Jagged (Colorado Mountain #5)(83)



He stopped talking finally, but I couldn’t start.

I didn’t know what to say.

What I did know was, being the best woman he’d ever known was a lot better than his just caring about me. And his vowing he was never going to leave me wasn’t shabby either.

But he still had not told me he loved me.

Then again, I was Zara Cinders and until I was old enough to go out and make friends, only one person in my life loved me truly, completely, and unconditionally. And, even though she stepped up repeatedly to take beatings meant for me, eventually made me watch her go through a junkie stage, through empty hookup after hookup that didn’t mean a thing, and finally made me watch her essentially die, she never stopped loving me.

So I should probably learn to take what I could get.

“You with me on all this?” he asked when I said nothing.

“Yes,” I answered and I felt him let out a long, silent sigh.

I said no more. Ham didn’t either.

Then he did.

“You fight nasty, cookie,” he stated gently.

“Yeah, I do. When what I’m fighting about matters,” I replied.

“I get that,” he said. “What I don’t get is that you were in no state to start a conversation about Feb. You had to read I was not in a place where I wanted to talk about that, and you still threw it in my face, which was not cool.”

He was right.

However, he was also wrong.

“That mattered,” I declared and his hand came to my chin, moving it up so he could catch my eyes in the dark.

“All I’m sayin’ is, in future, wait for your right time and give me the same. Yeah?”

Seriously, I hated it when he was gentle and reasonable when I didn’t feel like being the same.

So I laid it out why I wasn’t.

“Ham, you’re the one for me and it doesn’t feel good knowin’ you don’t feel the same.”

“What?” he asked.

“You heard me,” I answered.

“Jesus,” he muttered, rolling into me so I took on a lot of his weight.

“Ham—”

“Cookie, quiet,” he ordered, his voice jagged and at that tone, I didn’t know what to expect so, even tired, I pulled all I had left close and braced. “Please, baby, I know a lot of shit is swirlin’, but pay some f**kin’ attention.”

“I am,” I snapped because I damned well was.

“Get this,” he stated, his voice not jagged any longer, but suddenly harsh. “That bitch walked into our home.”

The shadow of his face dipped close to mine, a move so swift I held my breath.

“Our home,” he repeated, saying that like the space we rented was sacrosanct. “And I don’t give a shit if that woman finally did right. My girl and I were fightin’, it was intense, it didn’t feel good for either of us, she takes off to blow off some steam and opens the door to my ex?” He shook his head. “No. Fuck no. I don’t give a shit she drives for hours to show me she’s changed, she wants redemption. Zara, babe, you do not open the door to our goddamned house and be confronted with that shit. Not ever. Not if I can help it.”

I’d been wrong. Rachel didn’t have the power to push Ham to extreme emotion.

It was me having to deal with her that had royally pissed him off.

But Ham wasn’t done.

“She showed me how it felt to be stripped of power when she aborted two of my children. Then she pops by out of the f**kin’ blue to do right.” He said the last two words with extreme sarcasm. “And in doin’ that strips my power f**king again by makin’ it impossible, unless I acted a bigger dick than I was or got physical, to shield you from that. The only thing I could do to protect you was hold you close and that is not cool. Not in any way.”

I was right.

His not being able to protect me was what pissed him off. And he didn’t put his arm around me because he needed me. He did it because he thought I needed him.

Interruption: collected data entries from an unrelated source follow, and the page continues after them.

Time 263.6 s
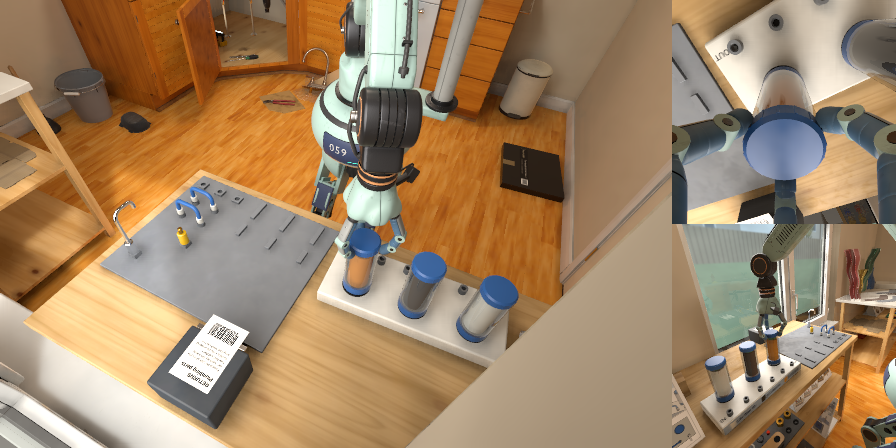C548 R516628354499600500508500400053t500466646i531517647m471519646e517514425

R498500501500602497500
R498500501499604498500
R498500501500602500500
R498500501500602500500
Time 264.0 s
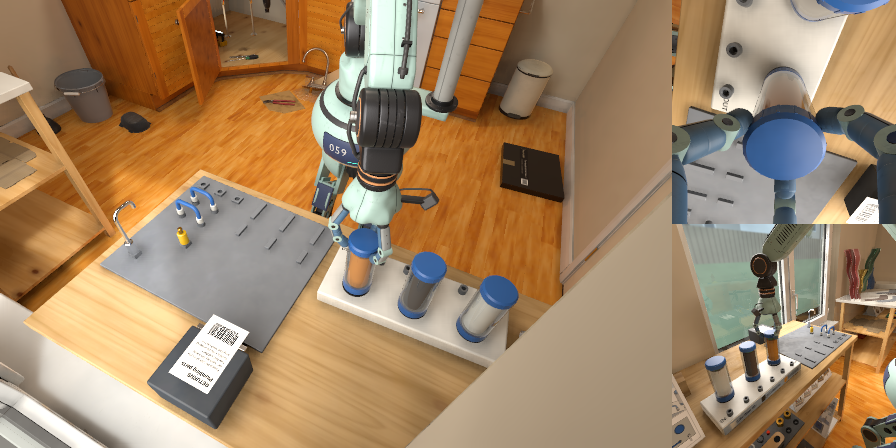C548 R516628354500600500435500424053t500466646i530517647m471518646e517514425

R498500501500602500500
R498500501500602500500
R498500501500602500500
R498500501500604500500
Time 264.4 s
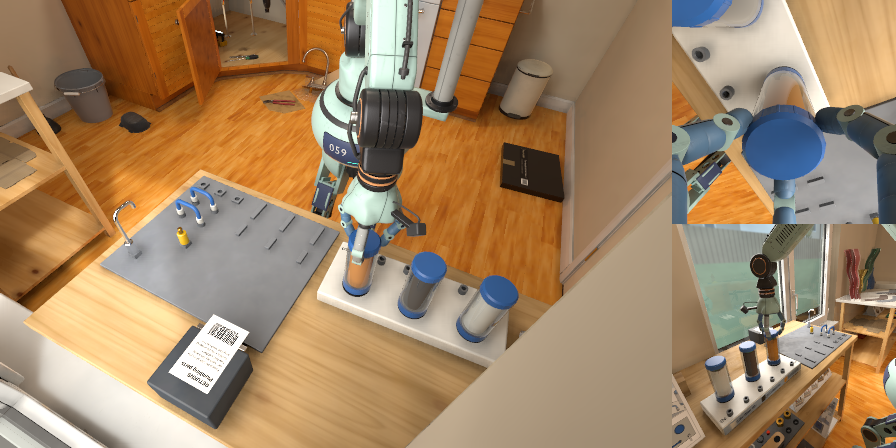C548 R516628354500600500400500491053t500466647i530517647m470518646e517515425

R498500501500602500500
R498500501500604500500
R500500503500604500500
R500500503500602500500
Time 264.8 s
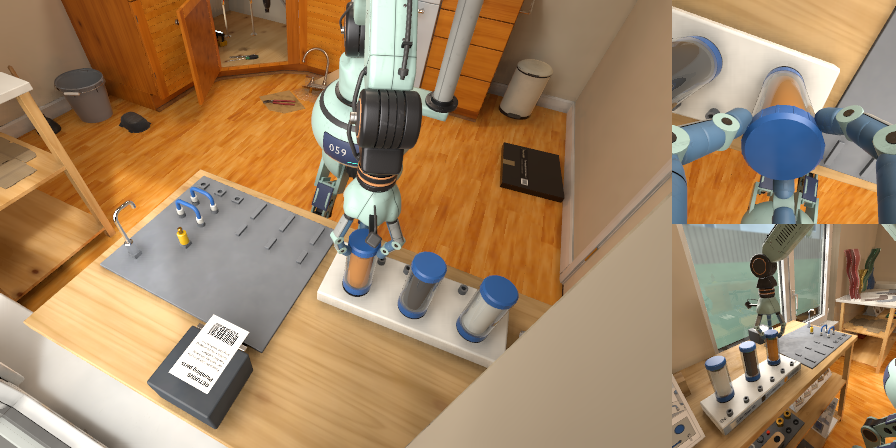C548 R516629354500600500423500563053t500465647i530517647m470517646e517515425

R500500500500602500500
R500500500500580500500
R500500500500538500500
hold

Okay, maybe I’d been a bit of a moron.

Ham still wasn’t done.

“The point I’m makin’ is, I do not feel that way about anyone, Zara. I’m a good man and I’ll take a friend’s back but no one gets that shit from me. Not ever. Not since Rachel. Not Feb. Not anyone. But you. Now, are you finally gettin’ how you need to start payin’ attention?”

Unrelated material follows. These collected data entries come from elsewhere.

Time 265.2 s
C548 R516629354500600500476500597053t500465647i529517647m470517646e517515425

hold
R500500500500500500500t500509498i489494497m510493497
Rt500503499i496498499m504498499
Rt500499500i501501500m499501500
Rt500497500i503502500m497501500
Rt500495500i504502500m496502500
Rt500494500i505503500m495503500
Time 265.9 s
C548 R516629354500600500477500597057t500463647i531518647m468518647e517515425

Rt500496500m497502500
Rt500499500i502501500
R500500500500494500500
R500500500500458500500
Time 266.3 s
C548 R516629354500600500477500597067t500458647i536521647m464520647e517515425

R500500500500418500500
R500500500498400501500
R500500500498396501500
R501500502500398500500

“Yes,” I whispered because, finally, I was.

Ham still wasn’t done.

“Then play close attention to this. A man is not what he says, babe. He’s what he does.”

Was he saying what he actually wasn’t saying… but was?

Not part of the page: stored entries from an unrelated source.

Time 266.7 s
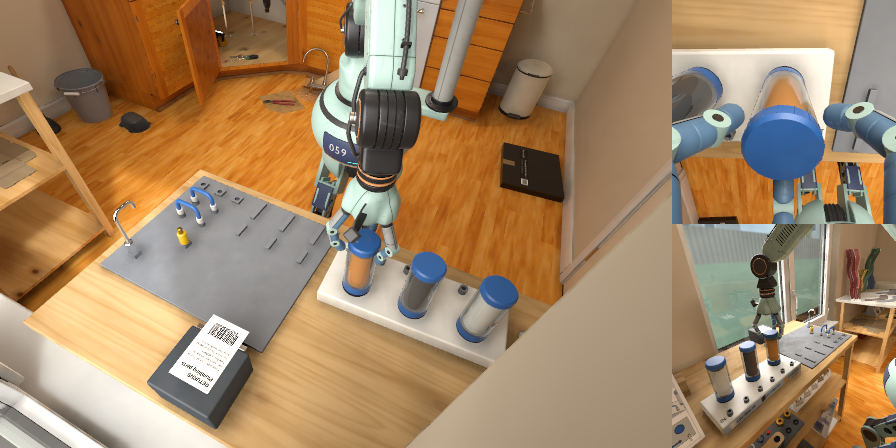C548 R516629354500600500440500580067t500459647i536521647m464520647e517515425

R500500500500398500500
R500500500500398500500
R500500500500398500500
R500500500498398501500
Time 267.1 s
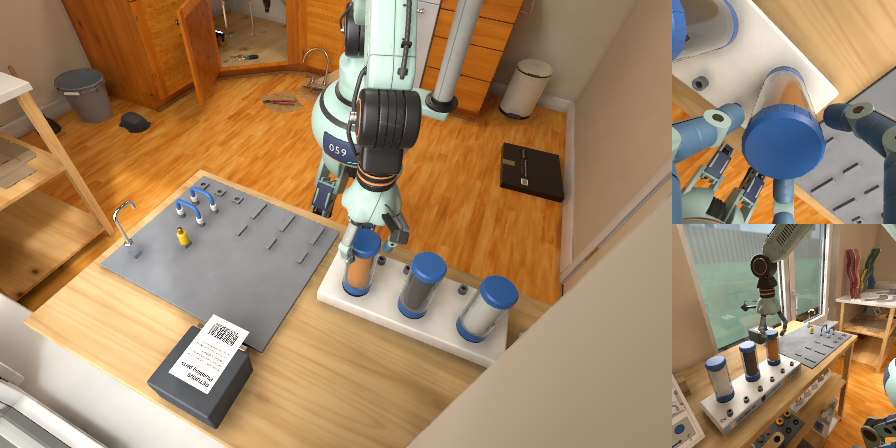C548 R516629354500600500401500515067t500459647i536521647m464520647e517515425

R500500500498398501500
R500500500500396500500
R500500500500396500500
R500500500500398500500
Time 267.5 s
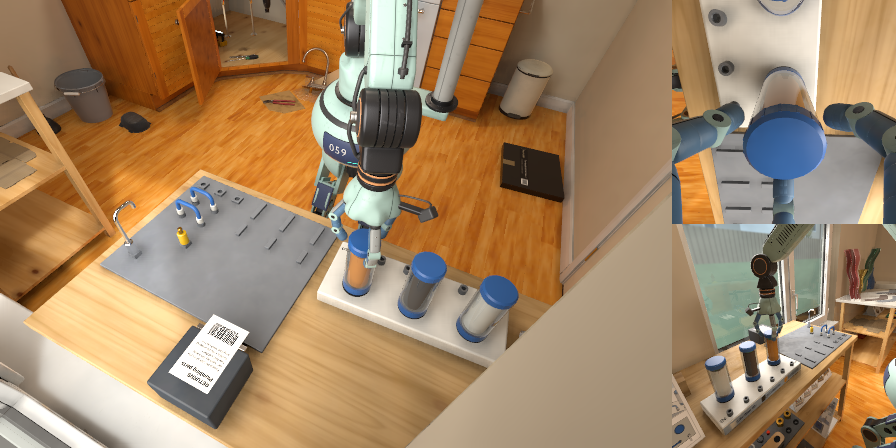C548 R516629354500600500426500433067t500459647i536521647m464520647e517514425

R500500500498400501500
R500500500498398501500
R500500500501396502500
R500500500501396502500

“You care about me,” I stated quietly, testing my theory.

“Fuck yeah, Zara. I care about you enough to lay roots with you. I care about you enough to fight for your nephew with you. I care about you enough to make babies with you.”

His hand grabbed mine, yanked it up, and pressed it flat against his shoulder where the smooth, puckered skin of the ugly scar left by an ax marred his flesh.

“I care about you enough to take another one of these if a man was comin’ after you. Both my parents are dead. I got no siblings. I got no roots. The only thing I got, the only thing I realized months ago I’ve had for a long f**kin’ time, is what I’ve kept as close as I could until I was ready to take it all the way, and that’s f**kin’ you.”